There is room for interpretation in this passage. It might be that God miraculously provided a well of water that hadn’t been there before. Or it might be as simple as it says, “Then God opened her eyes and she saw a well of water.” When you’re in the middle of overwhelming loss, loss and despair are all you see. What God gives Hagar is the ability to see the well of water, the ability to see that you can live in the wilderness. And once God has done that, scripture tells us, “Hagar went, and filled the skin with water and gave the boy a drink.” Hagar has lost much of the past, but God enables her to see that she can nurture the future.
God does not preserve family unity for Hagar. God does not preserve the status quo. God does not restore her old relationship. What God does do is take the good that has come out of her past relationship, the child, and show her that it can grow and survive and thrive. She can find a wife for her son and begin new relationships.

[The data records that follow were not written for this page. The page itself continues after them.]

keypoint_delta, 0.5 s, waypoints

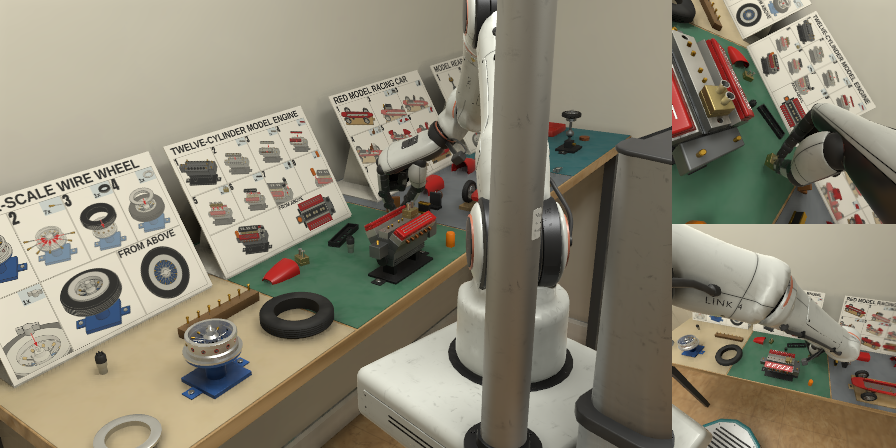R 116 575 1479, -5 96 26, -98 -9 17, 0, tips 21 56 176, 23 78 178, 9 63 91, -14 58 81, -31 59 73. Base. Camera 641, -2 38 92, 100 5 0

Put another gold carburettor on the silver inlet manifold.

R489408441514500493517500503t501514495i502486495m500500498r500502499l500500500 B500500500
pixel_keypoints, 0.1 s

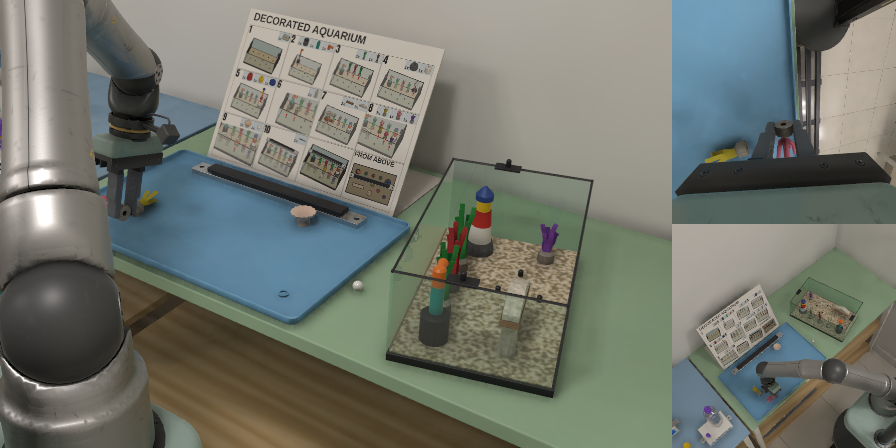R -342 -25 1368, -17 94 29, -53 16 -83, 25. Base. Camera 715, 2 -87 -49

This is a story of the way that Hagar loses everything she thought she needed, and then gets to hear the voice of an angel from heaven. This is a story of how God opens Hagar’s eyes so that even when she feels overwhelmed by loss, she can look beyond the loss to see the well that enables her to live in a new future. We read the story of Hagar because in it we hear God telling us that Hagar’s eyes are not the only ones that need to be opened. This story is a way that God encourages all of us that even when we are dealing with loss, even painful loss, not to be overwhelmed by the loss of the past, but to keep our eyes open for the well that enables us to live and to nurture the future God has for us. It is good news, and we all get to hear it. I thank God that you are here.”